Dorms would also satisfy the needs of those who want to have the full college experience. According to an internal Fall 2001 survey, 34% of Fall 2000 freshman who left, left for a college with residential housing. Now with dorms indefinitely “off the table,” Chancellor Gora says the university will be thinking of other ways satisfy those students’ needs.

Colleen O’Malley, of the Queer Student Union, and student senator-elect, is against the dorms, and feels the focus should be on maintenance and the urban mission.

According to The Boston Globe, Secretary of Finance Kriss, along with calling the bond sale dangerous to the economy, has said the bond sale does not jibe with Romney’s “fix it first” policies, suggesting that maintenance should come first, rather than construction projects like dorms.

Donna Neal, associate director of student life and Dorchester resident, said, “Obviously it’s not a time to build dorms, especially when the specter of tuition, fee increases and layoffs and course offering cuts looms. [We] have to try to maintain current services as we can.”

While declining to say whether she’s in support of dorms or not, exiting student trustee Heather Dawood said she supported Bulger’s decision to withdraw funding for dorms at this time, and revisit dorms at another time.

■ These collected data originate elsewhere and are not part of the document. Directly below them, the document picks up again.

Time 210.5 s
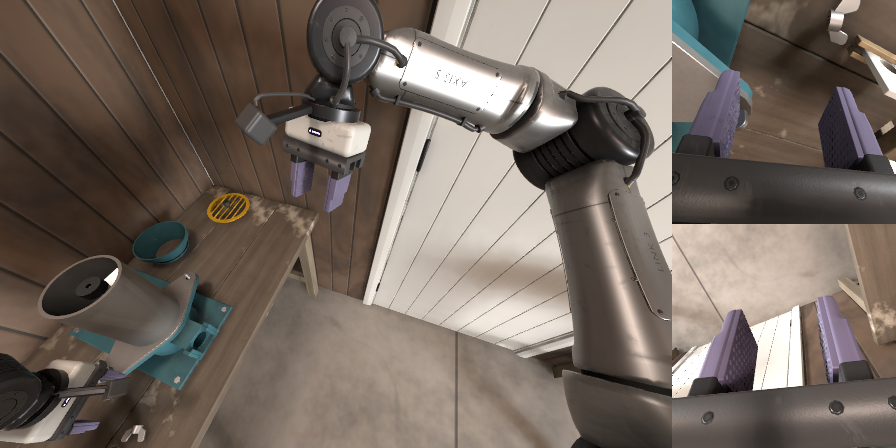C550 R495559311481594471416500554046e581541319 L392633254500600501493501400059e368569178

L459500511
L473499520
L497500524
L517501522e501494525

The bond’s cancellation was seen by many as another escalation in the bitter battle between the governor and Bulger, a former Senate president. When Romney unveiled his plan to reorganize higher education several months later, Bulger’s $5.6 million dollar office was targeted for elimination. Romney stated that nearly $14 million would be saved, which would go to scholarships for students.

According to Bulger spokesperson John Hoey, the elimination of the central UMass administration would cost more, not less, since all of its affairs would have to be diverted to each of the five individual UMass campuses.